Since Roberts, this court has not decided a medical negligence case involving a loss of greater than even chance of recovery. Nor has this court yet entertained *350the argument that the total amount of damages awarded in such a case should be adjusted to reflect a patient’s preexisting conditions.
Assuming arguendo that the trial court had accepted the testimony of plaintiffs expert that McMullen had a sixty-percent chance of achieving a full recovery had she not been subjected to hospital negligence, i.e., a greater than even chance of recovery, we would be faced with the question whether, since the adoption of Roberts, an award of damages should be governed by loss-of-chance principles as opposed to the all-or-nothing rules established by traditional tort law where a patient has significant preexisting life-threatening conditions.

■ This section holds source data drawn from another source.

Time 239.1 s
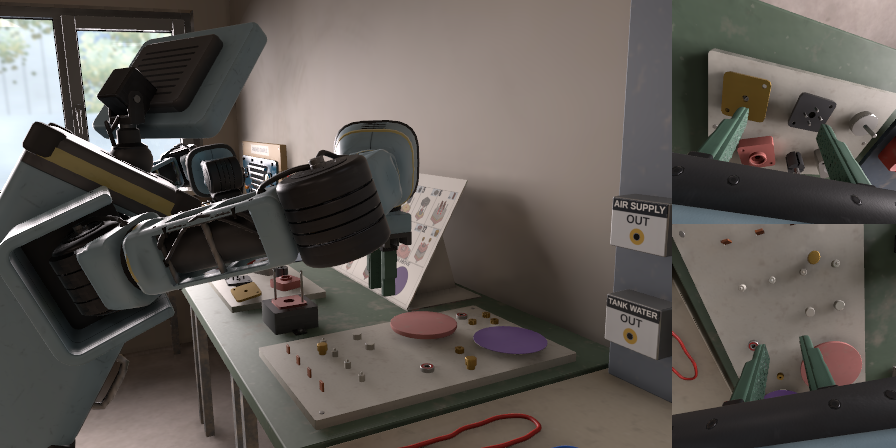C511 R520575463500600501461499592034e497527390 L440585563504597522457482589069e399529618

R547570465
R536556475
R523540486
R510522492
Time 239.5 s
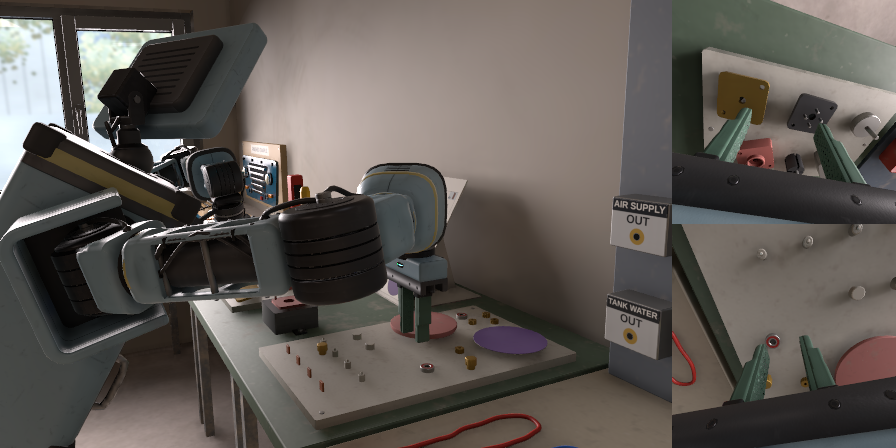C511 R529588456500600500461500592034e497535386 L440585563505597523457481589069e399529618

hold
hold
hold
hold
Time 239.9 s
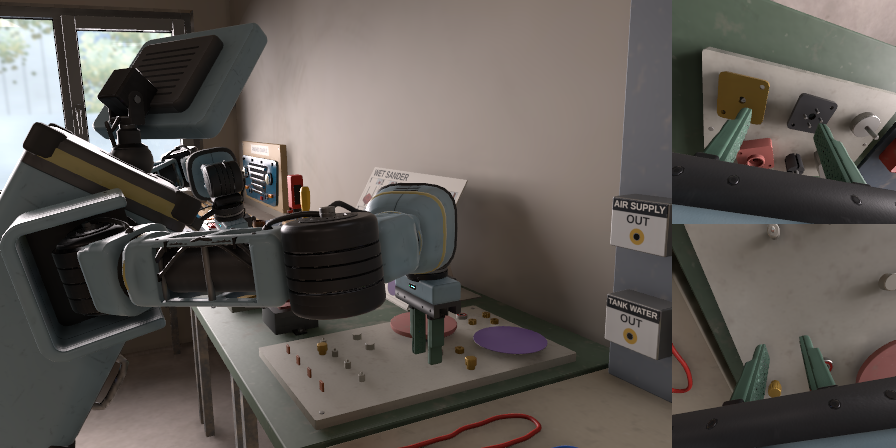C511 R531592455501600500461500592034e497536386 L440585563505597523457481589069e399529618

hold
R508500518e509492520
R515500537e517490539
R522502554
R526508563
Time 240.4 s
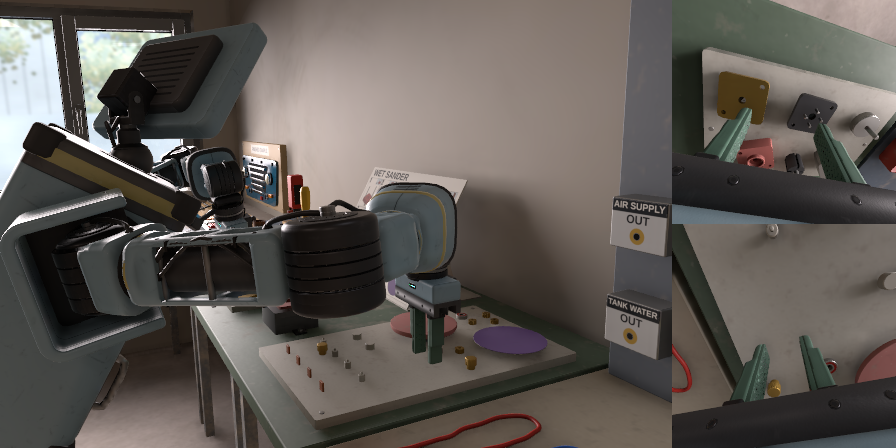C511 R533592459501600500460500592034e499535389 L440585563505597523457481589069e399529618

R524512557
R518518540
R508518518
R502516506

However, in Roberts this court did state that in loss-of-chance cases, “ ‘the defendant should be subject to liability only to the extent that he tortiously contributed to the harm by allowing a preexisting condition to progress or by aggravating or accelerating its harmful effects, or to the extent that he otherwise caused harm in excess of that attributable [solely] to preexisting conditions.’ ” (Emphasis added.) Roberts, 76 Ohio St.3d at 489, 668 N.E.2d at 484, quoting King, supra, 90 Yale L.J. at 1360. See, also, id. at 1387 (noting that under the traditional, all-or-nothing rule, by compensating the fifty-percent-plus chance as though it were one hundred percent, courts overcompensate the plaintiff, and suggesting that this result is “as questionable as the extreme reached when the all-or-nothing concept denies any redress for the destruction of a not-better-than-even chance”). See, also, Kieffer, The Case for Across-the-Board Application of the Loss-of-Chance Doctrine (1997), 64 Def.Couns.J. 568, 569 (arguing that application of the loss-of-chance doctrine to better-than-even cases would “allow defendants to limit damages to those actually flowing from their negligence, while at the same time allowing courts to reach results that intellectually are more credible,” thereby balancing the equities between plaintiffs and medical professional defendants). Cf. Ellis, Note, Loss of Chance as Technique: Toeing the Line at Fifty Percent (1993), 72 Tex.L.Rev. 369 (arguing that the loss-of-chance doctrine should be confined to cases presenting loss of a less-than-even chance, and in favor of an award of full damages where the patient had a greater-than-even chance of recovery).
In conclusion, the trial court’s determination of the facts compels the conclusion that the executor of McMullen’s estate can recover damages in this case only under the Roberts theory of loss of less-than-even chance. I would affirm this holding of the court of appeals.
Cook and Lundberg Stratton, JJ., concur in the foregoing dissenting opinion.